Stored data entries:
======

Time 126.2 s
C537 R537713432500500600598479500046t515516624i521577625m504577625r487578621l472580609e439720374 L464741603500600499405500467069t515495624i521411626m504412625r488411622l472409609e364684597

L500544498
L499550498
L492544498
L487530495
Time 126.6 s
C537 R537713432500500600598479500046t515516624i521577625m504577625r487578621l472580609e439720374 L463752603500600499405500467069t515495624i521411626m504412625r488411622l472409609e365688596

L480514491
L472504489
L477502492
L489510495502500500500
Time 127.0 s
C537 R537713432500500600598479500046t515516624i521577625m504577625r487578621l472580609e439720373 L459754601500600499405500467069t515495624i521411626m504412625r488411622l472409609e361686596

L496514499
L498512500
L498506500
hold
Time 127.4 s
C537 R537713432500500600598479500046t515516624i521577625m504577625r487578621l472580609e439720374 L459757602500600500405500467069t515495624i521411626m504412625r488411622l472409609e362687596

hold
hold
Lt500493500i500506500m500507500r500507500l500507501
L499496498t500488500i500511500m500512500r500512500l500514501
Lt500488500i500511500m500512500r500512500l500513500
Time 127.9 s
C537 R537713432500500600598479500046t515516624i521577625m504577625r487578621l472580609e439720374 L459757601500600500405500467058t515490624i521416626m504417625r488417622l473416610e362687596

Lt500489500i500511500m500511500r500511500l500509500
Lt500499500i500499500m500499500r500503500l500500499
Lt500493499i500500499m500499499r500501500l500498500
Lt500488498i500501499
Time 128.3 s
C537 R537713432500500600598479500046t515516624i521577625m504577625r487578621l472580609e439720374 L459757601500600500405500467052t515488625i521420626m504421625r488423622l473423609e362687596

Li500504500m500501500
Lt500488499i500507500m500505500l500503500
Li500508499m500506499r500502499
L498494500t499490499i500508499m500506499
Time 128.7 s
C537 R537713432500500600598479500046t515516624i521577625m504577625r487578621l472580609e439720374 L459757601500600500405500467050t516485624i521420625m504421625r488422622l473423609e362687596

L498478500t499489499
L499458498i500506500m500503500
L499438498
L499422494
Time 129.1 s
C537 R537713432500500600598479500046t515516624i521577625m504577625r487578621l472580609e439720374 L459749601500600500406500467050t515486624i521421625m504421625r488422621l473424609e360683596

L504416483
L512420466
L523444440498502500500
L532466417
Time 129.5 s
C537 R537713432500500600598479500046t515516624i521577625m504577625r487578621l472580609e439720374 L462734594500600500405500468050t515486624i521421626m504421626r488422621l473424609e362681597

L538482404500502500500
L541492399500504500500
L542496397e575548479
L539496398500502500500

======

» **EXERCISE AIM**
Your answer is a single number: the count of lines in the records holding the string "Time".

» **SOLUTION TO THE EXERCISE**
9